I had tried the simple 2-phase with MF:6+ skies, but that method turned out to be far more computationally intensive for generating accurate results. This might be becuase the sun patches are still glow surfaces that need to be “found” through Monte-Carlo raytracing. The final step in the DDS version uses the light primitive to incorporate sun in the simulation.

Regards,
Sarith

Thanks for the responses. Follow-ups on some of the specifics for the Two-Phase plus suns, DDS Version in Sarith’s tutorial:

• Is the r4 still beneficial without major risk of missing smaller patches in the DC ray tracing? It seems like it might add some accuracy to the sky components without too much computation cost.

• Do you only need -ab 1 and higher -ad for the direct sun calculation if you have trans or static-BSDF glazing materials to ensure rays get to those surfaces, and through them? I noticed for example Sarith’s tutorial uses -ad 256 but Andy’s 5-Phase tutorial used a much higher setting of -ad 65536.

• Since you’re turning the opaque surfaces black for the sun calculations, would you introduce any major flaws in the direct calculations if you use -ab 2 to catch any additional trans materials inside your space like translucent partitions?

Hi Chris,

The setting I use come from this unpublished sensitivity study performed using the BRE-IDMAP dataset: http://andy.mcneilorama.com/papers/FurtherValidationRadiance3PM.pdf
For the interior/view matrix of a 3ph simulation I found that very high -ad reduces variability with little computation expense. Though using the same high -ad for the exterior daylight matrix causes the simulation time to swell and doesn’t improve the result much.
For a 2PH simulation, you’re using the same -ad for both the interior and exterior part of the simulation, so optimal settings are likely to be different from what I found in the sensitivity study. Further, variations in models such as window size, distance form the window, exterior context, will affect the optimal parameters. I often suggest using one point far from the window and doing a sensitivity study for each project to determine optimal simulation parameters (though I don’t always do this myself).

Best,
Andy

Hi Chris,

The effect on computational time is minimal if you are referring to solar-discs in the final part of the simulation (r4:2305 to r6: 5165).

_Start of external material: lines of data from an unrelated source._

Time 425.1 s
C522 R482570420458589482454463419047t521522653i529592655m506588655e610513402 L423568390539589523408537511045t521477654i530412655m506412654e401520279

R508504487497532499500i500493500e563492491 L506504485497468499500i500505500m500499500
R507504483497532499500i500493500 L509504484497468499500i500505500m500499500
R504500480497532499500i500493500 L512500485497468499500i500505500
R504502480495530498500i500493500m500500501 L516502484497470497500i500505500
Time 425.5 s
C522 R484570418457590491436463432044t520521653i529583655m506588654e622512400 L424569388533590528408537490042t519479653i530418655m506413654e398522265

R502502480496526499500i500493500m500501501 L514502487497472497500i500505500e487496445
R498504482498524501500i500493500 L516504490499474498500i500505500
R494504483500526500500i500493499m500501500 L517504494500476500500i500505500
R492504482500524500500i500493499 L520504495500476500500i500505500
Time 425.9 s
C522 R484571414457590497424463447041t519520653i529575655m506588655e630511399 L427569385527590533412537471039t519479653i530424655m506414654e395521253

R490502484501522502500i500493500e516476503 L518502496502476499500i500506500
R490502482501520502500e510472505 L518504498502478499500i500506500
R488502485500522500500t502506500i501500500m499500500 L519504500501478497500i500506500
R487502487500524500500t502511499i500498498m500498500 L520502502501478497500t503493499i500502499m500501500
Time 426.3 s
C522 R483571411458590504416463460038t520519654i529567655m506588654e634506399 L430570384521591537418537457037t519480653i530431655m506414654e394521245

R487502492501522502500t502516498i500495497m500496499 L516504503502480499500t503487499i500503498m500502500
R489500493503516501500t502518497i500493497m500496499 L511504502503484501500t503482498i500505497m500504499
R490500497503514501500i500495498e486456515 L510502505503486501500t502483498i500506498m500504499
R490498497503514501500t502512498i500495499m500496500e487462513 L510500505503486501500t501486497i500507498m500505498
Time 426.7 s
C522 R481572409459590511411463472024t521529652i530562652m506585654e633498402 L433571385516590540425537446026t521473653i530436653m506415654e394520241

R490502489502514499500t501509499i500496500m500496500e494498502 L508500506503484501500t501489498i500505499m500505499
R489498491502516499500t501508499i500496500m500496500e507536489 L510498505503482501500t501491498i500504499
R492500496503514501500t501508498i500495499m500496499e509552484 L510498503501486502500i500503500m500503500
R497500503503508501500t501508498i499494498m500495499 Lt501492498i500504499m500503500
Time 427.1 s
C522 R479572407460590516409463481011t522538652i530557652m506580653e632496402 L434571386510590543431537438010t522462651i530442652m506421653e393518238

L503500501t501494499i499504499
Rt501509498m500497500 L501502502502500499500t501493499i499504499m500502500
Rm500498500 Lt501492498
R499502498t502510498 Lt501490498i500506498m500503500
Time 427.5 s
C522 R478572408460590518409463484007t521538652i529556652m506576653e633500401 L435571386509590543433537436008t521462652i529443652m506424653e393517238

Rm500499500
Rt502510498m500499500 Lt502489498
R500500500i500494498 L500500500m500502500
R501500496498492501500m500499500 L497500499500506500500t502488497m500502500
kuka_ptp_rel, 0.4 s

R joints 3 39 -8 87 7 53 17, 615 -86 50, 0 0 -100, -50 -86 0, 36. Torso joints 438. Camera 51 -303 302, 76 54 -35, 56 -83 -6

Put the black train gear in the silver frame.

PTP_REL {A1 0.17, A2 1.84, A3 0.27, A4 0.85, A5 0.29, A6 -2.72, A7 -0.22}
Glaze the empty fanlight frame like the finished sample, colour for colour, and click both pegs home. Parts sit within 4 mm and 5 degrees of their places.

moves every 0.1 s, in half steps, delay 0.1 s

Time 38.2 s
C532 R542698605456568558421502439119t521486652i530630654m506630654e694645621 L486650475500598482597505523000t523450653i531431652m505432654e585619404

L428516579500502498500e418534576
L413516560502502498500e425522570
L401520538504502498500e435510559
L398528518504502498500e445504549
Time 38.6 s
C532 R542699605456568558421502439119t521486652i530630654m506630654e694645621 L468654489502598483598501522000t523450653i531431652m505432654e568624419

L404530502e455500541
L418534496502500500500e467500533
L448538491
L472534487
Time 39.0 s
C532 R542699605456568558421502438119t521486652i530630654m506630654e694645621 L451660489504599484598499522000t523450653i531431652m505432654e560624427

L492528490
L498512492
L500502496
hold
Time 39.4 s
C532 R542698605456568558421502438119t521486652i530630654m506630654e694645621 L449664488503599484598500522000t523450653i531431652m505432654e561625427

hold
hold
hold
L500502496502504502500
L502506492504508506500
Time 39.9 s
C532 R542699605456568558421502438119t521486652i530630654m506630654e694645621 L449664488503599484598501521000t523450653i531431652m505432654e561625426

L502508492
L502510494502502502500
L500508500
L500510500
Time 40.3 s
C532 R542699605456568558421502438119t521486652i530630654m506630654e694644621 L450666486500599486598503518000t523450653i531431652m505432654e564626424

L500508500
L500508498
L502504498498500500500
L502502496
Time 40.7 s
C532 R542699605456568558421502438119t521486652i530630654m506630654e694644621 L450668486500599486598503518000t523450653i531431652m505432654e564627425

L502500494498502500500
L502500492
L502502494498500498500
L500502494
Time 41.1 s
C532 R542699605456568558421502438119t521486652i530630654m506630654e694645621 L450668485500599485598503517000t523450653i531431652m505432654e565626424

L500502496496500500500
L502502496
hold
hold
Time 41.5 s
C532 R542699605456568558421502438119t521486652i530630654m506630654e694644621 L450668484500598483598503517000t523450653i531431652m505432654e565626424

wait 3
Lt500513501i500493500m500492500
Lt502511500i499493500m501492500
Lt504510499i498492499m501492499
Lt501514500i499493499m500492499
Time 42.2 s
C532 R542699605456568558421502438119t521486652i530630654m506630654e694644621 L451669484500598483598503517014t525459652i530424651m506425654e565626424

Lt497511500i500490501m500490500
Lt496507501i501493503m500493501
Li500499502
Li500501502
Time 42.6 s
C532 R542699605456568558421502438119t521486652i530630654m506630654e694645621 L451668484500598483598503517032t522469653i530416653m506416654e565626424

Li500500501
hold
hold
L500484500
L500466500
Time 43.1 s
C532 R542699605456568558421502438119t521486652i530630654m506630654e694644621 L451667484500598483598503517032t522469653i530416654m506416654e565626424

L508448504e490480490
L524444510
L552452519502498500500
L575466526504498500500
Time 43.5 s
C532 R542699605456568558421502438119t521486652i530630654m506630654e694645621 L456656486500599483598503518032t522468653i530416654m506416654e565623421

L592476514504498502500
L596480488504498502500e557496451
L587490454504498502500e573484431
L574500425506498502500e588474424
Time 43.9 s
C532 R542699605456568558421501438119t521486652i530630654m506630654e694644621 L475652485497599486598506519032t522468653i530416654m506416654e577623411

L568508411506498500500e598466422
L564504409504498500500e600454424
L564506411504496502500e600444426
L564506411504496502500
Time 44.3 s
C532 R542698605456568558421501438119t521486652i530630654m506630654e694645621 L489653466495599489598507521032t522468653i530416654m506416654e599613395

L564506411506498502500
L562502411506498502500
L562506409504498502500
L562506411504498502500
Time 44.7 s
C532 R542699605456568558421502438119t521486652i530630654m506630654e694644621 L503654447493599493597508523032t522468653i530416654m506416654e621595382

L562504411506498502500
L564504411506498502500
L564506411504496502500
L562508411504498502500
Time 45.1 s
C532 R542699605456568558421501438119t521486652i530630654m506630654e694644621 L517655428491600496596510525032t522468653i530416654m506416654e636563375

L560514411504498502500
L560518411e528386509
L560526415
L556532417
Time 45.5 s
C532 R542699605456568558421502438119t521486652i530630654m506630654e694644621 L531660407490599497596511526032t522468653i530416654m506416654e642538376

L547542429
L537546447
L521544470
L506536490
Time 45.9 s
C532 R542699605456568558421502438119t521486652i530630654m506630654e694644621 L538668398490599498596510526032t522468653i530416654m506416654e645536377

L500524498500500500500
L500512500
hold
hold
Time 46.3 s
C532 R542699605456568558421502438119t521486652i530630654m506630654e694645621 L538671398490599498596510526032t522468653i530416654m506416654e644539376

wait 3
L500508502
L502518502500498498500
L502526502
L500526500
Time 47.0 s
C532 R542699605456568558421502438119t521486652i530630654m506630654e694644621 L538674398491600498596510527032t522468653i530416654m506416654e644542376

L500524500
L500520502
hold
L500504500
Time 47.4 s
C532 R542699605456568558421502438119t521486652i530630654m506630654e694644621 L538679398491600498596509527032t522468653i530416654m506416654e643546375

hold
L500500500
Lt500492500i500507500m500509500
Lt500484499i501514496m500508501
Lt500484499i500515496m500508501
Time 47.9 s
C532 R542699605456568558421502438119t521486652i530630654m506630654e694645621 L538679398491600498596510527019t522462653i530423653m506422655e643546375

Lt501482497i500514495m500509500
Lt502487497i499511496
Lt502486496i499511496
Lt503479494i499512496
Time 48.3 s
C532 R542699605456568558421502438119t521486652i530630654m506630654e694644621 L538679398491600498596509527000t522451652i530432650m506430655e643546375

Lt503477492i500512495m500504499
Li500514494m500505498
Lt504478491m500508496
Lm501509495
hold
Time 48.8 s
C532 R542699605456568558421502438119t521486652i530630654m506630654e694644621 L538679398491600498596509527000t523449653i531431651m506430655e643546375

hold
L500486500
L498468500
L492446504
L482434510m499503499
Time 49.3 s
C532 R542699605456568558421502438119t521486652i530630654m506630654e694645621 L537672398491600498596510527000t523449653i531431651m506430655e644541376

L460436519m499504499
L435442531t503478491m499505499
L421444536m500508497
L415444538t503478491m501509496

For a r6 (or higher) sun configuration, increasing the sky patches in the previous steps (involving glow-based sky-patches) hasn’t shown much of an effect in accuracy of results when compared to rtrace with gendaylit.

The -ad setting of 256 was something that I had borrowed from the validation study conducted by LBNL for the improved Five-Phase method. That study, and the example in the tutorial, includes BSDFs with proxy-geometry. The assumption there was that the diffused part of the simulation inside the shading system had been precalculated through genBSDF and incorporated into the simulation with a tensor-tree BDSF.
As you would have noticed in the tutorial, the example for the 2-Phase method employs a simplistic room with glass. So, a value of -ad 256 still made sense to me. For trans-based shades or fenestrations with complex geometry a higher value of -ad would be more appropriate. Greg, Taoning and Andy would have better insights on this topic and your question about -ab 2 for trans materials (tagging: @Greg_Ward, @Taoning_Wang1).

Regards,
Sarith

If you are gathering light from a “glow” sky, then -ab 2 is probably needed, though I don’t know the DDS method. If you have a set of sky “light” sources, then the -ab setting should not matter, even for trans or BSDF materials.